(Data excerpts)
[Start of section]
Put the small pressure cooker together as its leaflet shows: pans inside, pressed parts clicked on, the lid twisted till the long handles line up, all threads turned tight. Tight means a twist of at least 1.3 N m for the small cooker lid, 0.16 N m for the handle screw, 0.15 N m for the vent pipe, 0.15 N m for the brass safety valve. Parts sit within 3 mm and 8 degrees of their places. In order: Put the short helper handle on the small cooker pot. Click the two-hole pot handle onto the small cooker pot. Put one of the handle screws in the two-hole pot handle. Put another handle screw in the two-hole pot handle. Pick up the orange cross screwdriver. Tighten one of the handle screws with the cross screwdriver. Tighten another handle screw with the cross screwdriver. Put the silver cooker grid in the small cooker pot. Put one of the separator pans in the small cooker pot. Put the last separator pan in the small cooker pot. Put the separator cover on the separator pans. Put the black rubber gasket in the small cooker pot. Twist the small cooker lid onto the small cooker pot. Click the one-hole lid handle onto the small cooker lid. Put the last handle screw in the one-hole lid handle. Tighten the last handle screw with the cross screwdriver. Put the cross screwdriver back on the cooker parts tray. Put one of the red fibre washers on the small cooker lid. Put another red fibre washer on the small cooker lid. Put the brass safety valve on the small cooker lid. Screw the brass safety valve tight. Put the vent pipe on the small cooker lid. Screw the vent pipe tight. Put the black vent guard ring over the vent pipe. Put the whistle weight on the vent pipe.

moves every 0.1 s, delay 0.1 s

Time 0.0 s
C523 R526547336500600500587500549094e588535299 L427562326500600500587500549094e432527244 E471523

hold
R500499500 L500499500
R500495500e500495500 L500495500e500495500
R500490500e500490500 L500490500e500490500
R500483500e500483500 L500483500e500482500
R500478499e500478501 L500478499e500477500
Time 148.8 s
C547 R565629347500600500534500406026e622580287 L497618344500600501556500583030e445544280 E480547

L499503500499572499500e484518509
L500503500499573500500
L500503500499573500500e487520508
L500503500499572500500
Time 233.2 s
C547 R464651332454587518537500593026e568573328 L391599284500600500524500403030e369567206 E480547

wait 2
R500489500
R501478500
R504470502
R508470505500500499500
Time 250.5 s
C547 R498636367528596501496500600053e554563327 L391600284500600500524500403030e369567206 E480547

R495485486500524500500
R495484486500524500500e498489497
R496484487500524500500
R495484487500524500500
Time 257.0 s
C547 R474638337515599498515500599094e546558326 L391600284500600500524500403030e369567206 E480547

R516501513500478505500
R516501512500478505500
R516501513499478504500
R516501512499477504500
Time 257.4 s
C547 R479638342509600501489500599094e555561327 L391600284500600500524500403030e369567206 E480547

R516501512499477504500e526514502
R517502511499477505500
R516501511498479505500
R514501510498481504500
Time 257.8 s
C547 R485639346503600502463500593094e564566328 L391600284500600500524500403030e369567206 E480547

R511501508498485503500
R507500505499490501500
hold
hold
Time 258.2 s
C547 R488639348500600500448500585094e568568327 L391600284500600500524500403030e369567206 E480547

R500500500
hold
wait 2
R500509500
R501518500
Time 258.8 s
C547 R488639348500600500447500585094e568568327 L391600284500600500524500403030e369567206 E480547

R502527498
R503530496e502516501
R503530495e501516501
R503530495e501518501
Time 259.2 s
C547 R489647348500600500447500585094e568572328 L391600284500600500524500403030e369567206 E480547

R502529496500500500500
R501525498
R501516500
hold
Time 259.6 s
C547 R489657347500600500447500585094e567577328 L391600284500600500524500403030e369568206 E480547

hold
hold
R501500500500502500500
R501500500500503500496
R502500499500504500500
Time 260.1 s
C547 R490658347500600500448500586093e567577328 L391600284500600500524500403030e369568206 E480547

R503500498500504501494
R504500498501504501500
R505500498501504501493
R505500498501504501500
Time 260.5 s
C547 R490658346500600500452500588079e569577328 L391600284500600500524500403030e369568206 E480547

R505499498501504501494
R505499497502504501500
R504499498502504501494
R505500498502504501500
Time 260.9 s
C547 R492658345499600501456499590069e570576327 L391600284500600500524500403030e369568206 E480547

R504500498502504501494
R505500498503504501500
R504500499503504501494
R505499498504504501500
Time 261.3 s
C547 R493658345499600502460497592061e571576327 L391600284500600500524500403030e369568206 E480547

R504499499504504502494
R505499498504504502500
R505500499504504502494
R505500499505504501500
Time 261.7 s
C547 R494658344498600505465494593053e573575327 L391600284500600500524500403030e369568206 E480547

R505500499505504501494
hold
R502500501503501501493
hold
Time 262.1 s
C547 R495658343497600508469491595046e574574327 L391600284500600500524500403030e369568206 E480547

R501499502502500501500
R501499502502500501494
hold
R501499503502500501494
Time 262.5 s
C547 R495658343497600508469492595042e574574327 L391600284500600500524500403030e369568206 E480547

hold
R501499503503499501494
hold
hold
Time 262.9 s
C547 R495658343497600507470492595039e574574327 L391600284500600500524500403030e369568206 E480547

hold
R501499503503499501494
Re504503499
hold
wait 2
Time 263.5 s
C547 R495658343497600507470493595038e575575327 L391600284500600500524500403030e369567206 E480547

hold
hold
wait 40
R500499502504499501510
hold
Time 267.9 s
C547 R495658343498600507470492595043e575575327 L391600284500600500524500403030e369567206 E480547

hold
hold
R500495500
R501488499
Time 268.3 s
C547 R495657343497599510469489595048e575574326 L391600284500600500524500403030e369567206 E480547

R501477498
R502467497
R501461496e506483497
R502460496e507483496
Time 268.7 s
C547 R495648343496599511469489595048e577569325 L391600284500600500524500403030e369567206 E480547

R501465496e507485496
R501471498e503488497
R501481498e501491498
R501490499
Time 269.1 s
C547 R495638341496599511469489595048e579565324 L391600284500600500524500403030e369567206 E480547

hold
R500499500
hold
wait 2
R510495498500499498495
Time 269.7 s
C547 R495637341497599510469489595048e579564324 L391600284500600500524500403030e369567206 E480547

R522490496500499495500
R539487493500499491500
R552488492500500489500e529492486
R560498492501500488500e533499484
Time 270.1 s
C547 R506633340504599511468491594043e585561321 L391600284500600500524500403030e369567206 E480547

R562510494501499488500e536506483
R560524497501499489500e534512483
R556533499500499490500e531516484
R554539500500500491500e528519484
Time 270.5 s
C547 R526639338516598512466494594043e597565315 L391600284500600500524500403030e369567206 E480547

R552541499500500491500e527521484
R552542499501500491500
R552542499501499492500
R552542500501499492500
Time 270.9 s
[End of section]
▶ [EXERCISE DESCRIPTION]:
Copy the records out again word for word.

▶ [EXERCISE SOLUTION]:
Put the small pressure cooker together as its leaflet shows: pans inside, pressed parts clicked on, the lid twisted till the long handles line up, all threads turned tight. Tight means a twist of at least 1.3 N m for the small cooker lid, 0.16 N m for the handle screw, 0.15 N m for the vent pipe, 0.15 N m for the brass safety valve. Parts sit within 3 mm and 8 degrees of their places. In order: Put the short helper handle on the small cooker pot. Click the two-hole pot handle onto the small cooker pot. Put one of the handle screws in the two-hole pot handle. Put another handle screw in the two-hole pot handle. Pick up the orange cross screwdriver. Tighten one of the handle screws with the cross screwdriver. Tighten another handle screw with the cross screwdriver. Put the silver cooker grid in the small cooker pot. Put one of the separator pans in the small cooker pot. Put the last separator pan in the small cooker pot. Put the separator cover on the separator pans. Put the black rubber gasket in the small cooker pot. Twist the small cooker lid onto the small cooker pot. Click the one-hole lid handle onto the small cooker lid. Put the last handle screw in the one-hole lid handle. Tighten the last handle screw with the cross screwdriver. Put the cross screwdriver back on the cooker parts tray. Put one of the red fibre washers on the small cooker lid. Put another red fibre washer on the small cooker lid. Put the brass safety valve on the small cooker lid. Screw the brass safety valve tight. Put the vent pipe on the small cooker lid. Screw the vent pipe tight. Put the black vent guard ring over the vent pipe. Put the whistle weight on the vent pipe.

moves every 0.1 s, delay 0.1 s

Time 0.0 s
C523 R526547336500600500587500549094e588535299 L427562326500600500587500549094e432527244 E471523

hold
R500499500 L500499500
R500495500e500495500 L500495500e500495500
R500490500e500490500 L500490500e500490500
R500483500e500483500 L500483500e500482500
R500478499e500478501 L500478499e500477500
Time 148.8 s
C547 R565629347500600500534500406026e622580287 L497618344500600501556500583030e445544280 E480547

L499503500499572499500e484518509
L500503500499573500500
L500503500499573500500e487520508
L500503500499572500500
Time 233.2 s
C547 R464651332454587518537500593026e568573328 L391599284500600500524500403030e369567206 E480547

wait 2
R500489500
R501478500
R504470502
R508470505500500499500
Time 250.5 s
C547 R498636367528596501496500600053e554563327 L391600284500600500524500403030e369567206 E480547

R495485486500524500500
R495484486500524500500e498489497
R496484487500524500500
R495484487500524500500
Time 257.0 s
C547 R474638337515599498515500599094e546558326 L391600284500600500524500403030e369567206 E480547

R516501513500478505500
R516501512500478505500
R516501513499478504500
R516501512499477504500
Time 257.4 s
C547 R479638342509600501489500599094e555561327 L391600284500600500524500403030e369567206 E480547

R516501512499477504500e526514502
R517502511499477505500
R516501511498479505500
R514501510498481504500
Time 257.8 s
C547 R485639346503600502463500593094e564566328 L391600284500600500524500403030e369567206 E480547

R511501508498485503500
R507500505499490501500
hold
hold
Time 258.2 s
C547 R488639348500600500448500585094e568568327 L391600284500600500524500403030e369567206 E480547

R500500500
hold
wait 2
R500509500
R501518500
Time 258.8 s
C547 R488639348500600500447500585094e568568327 L391600284500600500524500403030e369567206 E480547

R502527498
R503530496e502516501
R503530495e501516501
R503530495e501518501
Time 259.2 s
C547 R489647348500600500447500585094e568572328 L391600284500600500524500403030e369567206 E480547

R502529496500500500500
R501525498
R501516500
hold
Time 259.6 s
C547 R489657347500600500447500585094e567577328 L391600284500600500524500403030e369568206 E480547

hold
hold
R501500500500502500500
R501500500500503500496
R502500499500504500500
Time 260.1 s
C547 R490658347500600500448500586093e567577328 L391600284500600500524500403030e369568206 E480547

R503500498500504501494
R504500498501504501500
R505500498501504501493
R505500498501504501500
Time 260.5 s
C547 R490658346500600500452500588079e569577328 L391600284500600500524500403030e369568206 E480547

R505499498501504501494
R505499497502504501500
R504499498502504501494
R505500498502504501500
Time 260.9 s
C547 R492658345499600501456499590069e570576327 L391600284500600500524500403030e369568206 E480547

R504500498502504501494
R505500498503504501500
R504500499503504501494
R505499498504504501500
Time 261.3 s
C547 R493658345499600502460497592061e571576327 L391600284500600500524500403030e369568206 E480547

R504499499504504502494
R505499498504504502500
R505500499504504502494
R505500499505504501500
Time 261.7 s
C547 R494658344498600505465494593053e573575327 L391600284500600500524500403030e369568206 E480547

R505500499505504501494
hold
R502500501503501501493
hold
Time 262.1 s
C547 R495658343497600508469491595046e574574327 L391600284500600500524500403030e369568206 E480547

R501499502502500501500
R501499502502500501494
hold
R501499503502500501494
Time 262.5 s
C547 R495658343497600508469492595042e574574327 L391600284500600500524500403030e369568206 E480547

hold
R501499503503499501494
hold
hold
Time 262.9 s
C547 R495658343497600507470492595039e574574327 L391600284500600500524500403030e369568206 E480547

hold
R501499503503499501494
Re504503499
hold
wait 2
Time 263.5 s
C547 R495658343497600507470493595038e575575327 L391600284500600500524500403030e369567206 E480547

hold
hold
wait 40
R500499502504499501510
hold
Time 267.9 s
C547 R495658343498600507470492595043e575575327 L391600284500600500524500403030e369567206 E480547

hold
hold
R500495500
R501488499
Time 268.3 s
C547 R495657343497599510469489595048e575574326 L391600284500600500524500403030e369567206 E480547

R501477498
R502467497
R501461496e506483497
R502460496e507483496
Time 268.7 s
C547 R495648343496599511469489595048e577569325 L391600284500600500524500403030e369567206 E480547

R501465496e507485496
R501471498e503488497
R501481498e501491498
R501490499
Time 269.1 s
C547 R495638341496599511469489595048e579565324 L391600284500600500524500403030e369567206 E480547

hold
R500499500
hold
wait 2
R510495498500499498495
Time 269.7 s
C547 R495637341497599510469489595048e579564324 L391600284500600500524500403030e369567206 E480547

R522490496500499495500
R539487493500499491500
R552488492500500489500e529492486
R560498492501500488500e533499484
Time 270.1 s
C547 R506633340504599511468491594043e585561321 L391600284500600500524500403030e369567206 E480547

R562510494501499488500e536506483
R560524497501499489500e534512483
R556533499500499490500e531516484
R554539500500500491500e528519484
Time 270.5 s
C547 R526639338516598512466494594043e597565315 L391600284500600500524500403030e369567206 E480547

R552541499500500491500e527521484
R552542499501500491500
R552542499501499492500
R552542500501499492500
Time 270.9 s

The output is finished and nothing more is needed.